President contrite but still defiant

Watch full size video:

WASHINGTON — President Bush used the decisive news conference of his presidency Monday to dispute the form that the nation’session “moral standing has been damaged” by the agency of his actions and to summon President-elect Obama that, despite the turbulence in the economy, his most urgent anteriority must be fighting “an enemy that would like to attack America and Americans again.”

Looking back excessively the long arc of his turbulent presidency, Bush was by turns impassioned and defiant, reflective and lighthearted, even as he conceded that more things “didn’t go according to plan.”

He confessed a litany of mistakes, refused to talk all over pardons, cautioned Republicans to be inclusive and wondered aloud what it would feel preference to make coffee for his wife, Laura, at their Texas ranch on the morning after Obama takes office.

Bush showed flashes of the humor that helped elect him, as when he said — without offering specifics — that he intended to get busy quickly after leaving post.

“I just accept power to’t envision myself, you know, with a big straw hat and Hawaiian shirt, session on some beach,” the president said, adding, “particularly since I acquit drinking.”

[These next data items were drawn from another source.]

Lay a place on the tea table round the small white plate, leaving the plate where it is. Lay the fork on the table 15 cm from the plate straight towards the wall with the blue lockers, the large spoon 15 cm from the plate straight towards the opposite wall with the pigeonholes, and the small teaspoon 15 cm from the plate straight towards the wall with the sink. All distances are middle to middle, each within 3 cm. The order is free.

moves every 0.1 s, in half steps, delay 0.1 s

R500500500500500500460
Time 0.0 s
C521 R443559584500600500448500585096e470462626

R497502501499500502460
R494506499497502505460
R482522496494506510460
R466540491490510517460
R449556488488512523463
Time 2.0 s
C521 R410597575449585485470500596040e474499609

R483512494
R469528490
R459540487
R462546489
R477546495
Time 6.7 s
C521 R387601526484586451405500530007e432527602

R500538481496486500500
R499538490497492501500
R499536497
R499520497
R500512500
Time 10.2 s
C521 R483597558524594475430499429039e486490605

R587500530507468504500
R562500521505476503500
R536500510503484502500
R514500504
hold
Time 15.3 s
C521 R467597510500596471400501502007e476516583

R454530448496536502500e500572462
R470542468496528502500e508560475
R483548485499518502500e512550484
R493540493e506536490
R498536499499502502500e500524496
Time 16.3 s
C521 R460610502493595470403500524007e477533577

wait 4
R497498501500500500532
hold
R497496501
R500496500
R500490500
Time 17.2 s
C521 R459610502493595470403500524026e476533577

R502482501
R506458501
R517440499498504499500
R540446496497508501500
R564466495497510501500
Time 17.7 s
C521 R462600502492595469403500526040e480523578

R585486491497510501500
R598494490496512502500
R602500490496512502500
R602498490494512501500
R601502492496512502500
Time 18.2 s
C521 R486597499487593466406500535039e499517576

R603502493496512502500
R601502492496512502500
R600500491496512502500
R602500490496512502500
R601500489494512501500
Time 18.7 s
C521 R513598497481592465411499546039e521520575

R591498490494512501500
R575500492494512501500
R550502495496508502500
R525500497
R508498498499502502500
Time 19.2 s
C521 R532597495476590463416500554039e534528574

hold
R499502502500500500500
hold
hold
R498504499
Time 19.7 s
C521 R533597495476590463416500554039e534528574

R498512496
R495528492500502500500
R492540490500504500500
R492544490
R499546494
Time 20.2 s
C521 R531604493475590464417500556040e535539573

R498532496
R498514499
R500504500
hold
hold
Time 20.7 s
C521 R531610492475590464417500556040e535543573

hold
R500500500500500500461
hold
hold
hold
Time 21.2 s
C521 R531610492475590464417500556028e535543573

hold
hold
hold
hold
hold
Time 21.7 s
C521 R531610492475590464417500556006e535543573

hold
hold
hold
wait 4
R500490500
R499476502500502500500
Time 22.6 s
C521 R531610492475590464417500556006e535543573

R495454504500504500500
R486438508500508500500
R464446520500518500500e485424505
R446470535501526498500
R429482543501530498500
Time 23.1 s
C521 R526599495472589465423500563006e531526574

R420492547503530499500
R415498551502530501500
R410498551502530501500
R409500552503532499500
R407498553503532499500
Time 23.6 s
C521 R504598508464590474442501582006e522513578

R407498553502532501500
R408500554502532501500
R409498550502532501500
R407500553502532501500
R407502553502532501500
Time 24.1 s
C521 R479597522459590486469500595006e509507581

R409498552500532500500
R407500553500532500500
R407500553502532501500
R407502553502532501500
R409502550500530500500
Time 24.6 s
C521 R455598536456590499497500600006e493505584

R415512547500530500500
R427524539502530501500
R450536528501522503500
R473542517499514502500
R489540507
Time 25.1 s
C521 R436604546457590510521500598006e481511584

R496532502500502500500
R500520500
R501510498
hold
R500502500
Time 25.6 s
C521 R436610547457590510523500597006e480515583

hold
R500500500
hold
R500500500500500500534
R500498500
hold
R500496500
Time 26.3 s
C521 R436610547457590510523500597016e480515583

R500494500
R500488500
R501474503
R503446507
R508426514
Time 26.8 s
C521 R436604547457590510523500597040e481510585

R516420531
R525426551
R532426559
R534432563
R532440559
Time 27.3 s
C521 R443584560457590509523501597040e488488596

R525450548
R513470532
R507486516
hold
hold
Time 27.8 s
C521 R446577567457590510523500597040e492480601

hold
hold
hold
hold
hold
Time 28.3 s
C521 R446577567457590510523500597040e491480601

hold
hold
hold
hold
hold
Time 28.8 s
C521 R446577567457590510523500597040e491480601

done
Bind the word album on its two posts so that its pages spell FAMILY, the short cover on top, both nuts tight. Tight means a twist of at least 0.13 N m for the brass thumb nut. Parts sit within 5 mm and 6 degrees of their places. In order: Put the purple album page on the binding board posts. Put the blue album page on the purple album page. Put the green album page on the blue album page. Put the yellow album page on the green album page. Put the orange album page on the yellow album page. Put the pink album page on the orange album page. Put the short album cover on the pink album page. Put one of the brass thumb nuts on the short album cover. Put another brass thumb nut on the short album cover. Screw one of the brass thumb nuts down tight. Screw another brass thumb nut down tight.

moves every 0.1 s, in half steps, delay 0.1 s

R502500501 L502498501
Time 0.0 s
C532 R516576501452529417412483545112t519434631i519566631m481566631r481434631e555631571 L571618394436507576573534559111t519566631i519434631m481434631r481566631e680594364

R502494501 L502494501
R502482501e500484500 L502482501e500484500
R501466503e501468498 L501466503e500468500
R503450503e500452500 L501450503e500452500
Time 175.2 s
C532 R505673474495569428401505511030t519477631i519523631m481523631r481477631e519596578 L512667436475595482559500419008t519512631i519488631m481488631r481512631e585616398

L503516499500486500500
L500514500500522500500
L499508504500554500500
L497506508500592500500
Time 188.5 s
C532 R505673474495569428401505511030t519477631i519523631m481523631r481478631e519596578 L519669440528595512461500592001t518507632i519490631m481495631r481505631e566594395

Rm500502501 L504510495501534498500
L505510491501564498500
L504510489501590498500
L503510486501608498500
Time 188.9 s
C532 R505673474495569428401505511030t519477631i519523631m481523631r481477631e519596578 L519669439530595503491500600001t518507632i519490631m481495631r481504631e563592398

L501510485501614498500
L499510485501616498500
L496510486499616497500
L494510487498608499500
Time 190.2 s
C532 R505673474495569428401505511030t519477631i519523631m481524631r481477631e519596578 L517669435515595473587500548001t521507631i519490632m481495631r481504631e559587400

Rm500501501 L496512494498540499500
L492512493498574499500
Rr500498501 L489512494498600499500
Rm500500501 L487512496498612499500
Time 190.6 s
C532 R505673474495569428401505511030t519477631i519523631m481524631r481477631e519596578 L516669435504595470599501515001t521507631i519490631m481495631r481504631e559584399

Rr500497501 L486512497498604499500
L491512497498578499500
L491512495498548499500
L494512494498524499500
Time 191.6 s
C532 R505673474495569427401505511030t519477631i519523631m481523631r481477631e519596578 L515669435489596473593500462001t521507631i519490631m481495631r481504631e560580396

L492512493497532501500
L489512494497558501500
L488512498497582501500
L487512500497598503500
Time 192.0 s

But the most striking moment of the 47-minute, question-and-answer session, through far, was Bush’sitting rousing defense of his record on fighting terrorism and the suggestion by means of some critics that America’s moral standing has been damaged by dint of. harsh interrogation tactics, the creation of a detention facility at Guantánamo Bay, Cuba, and the decision to go to war in Iraq without a U.N. mandate.

“It may have being damaged amongst some of the elite,” Bush replied, “but people still discern America stands for independence, that America is a country that provides similar great hope.”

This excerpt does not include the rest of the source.